A one night stand is (or should be) a simple agreement to use each other’s bodies for pleasure. This once handy tool for sexual gratification and exploration is often soiled by insecurities and performance anxiety. If your one night stands aren’t what they used to be, these guidelines will help get them back on track.
Accept the awkward
Don't distract yourself with the Hollywood images of what your sexual identity should be. Women, you don’t have to be the super sexy vixen. Men, you don’t have to accept the persona of the all-knowing sex god. Getting intimate for the first time is awkward. It doesn’t matter if it is with someone you are dating or someone you’ve just met. Just let yourself experience the moment.
No one has the ability to read minds. You have to tell the other person what you like, what you don’t and what you want to try. It is your experience and you should not be embarrassed or ashamed to voice your desire.
If you are worried about coming off as rude or demanding, remember there are several ways to introduce your wishes: a whisper in your lover’s ear, a playful suggestion or using your hands to alter the motion. Both parties should want to please the other, suggestions should be welcomed. Make sure to also talk to your partner before you actually have sex.
If you don't like it, change it
If your partner is enjoying the event, but it is not working for you, you have every right to alter it. If your partner is not satisfying your needs, only you can fix the situation. Change the position or motive or location to something that works for you. Some things take compromise to make them mutually beneficial, but it will be worth the effort.
If you want to use condoms, barriers or birth control, it’s imperative to use them. Even if you don’t, it might be a good idea for the random hookup. Why? Because the fear of STIs & pregnancy is real and you don't want that to linger over the event. If you don’t play with the risks you’re comfortable with, the days following the one night stand will also be filled with worry. The stress of worrying about what you may have exposed yourself to can destroy all the fun of the one night stand.
Get over it
If sex is what you want, do not burden yourself with silly social constructs. Do not worry about him respecting you in the morning or if the sex you had makes you a whore. Get the sex you want and throw middle fingers at those who try to make you feel bad. If you don’t want to see the person after, screw outside your social circle. For everything else, it’s all social pressure that you don’t need to deal with it.
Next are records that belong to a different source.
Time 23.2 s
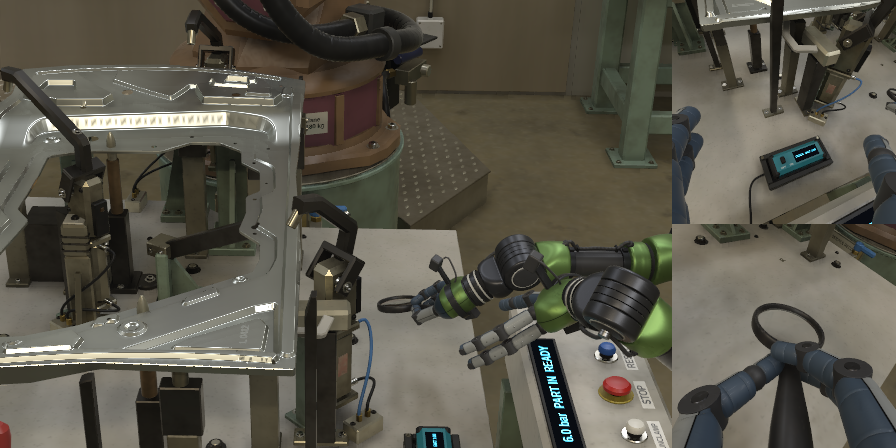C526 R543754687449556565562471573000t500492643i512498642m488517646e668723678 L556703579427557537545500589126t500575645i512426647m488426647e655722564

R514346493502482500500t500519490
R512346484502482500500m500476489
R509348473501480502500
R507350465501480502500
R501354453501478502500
Although you have spoken up, it does not mean the other person will. Ask your partner what they would like to try or do next. It’s not a lot of work but it shows concern and consideration and might set you up for a regular fuck buddy, if you want. Even if you want the person to disappear after, at least you gave them a good time.
Do not give up prematurely
Too often one or more of the guidelines mentioned above will interrupt your sexy time. It can be awkward and cause one or both of the parties will stop actively participating, which essentially ends the night. Try to fight through your desire to slink away and open yourself up to new experiences. But, if you decide that you do not want to continue then stop the activities.
A one night stand can be fun and sexy or awkward and uncomfortable. It’s all a matter of how you handle it.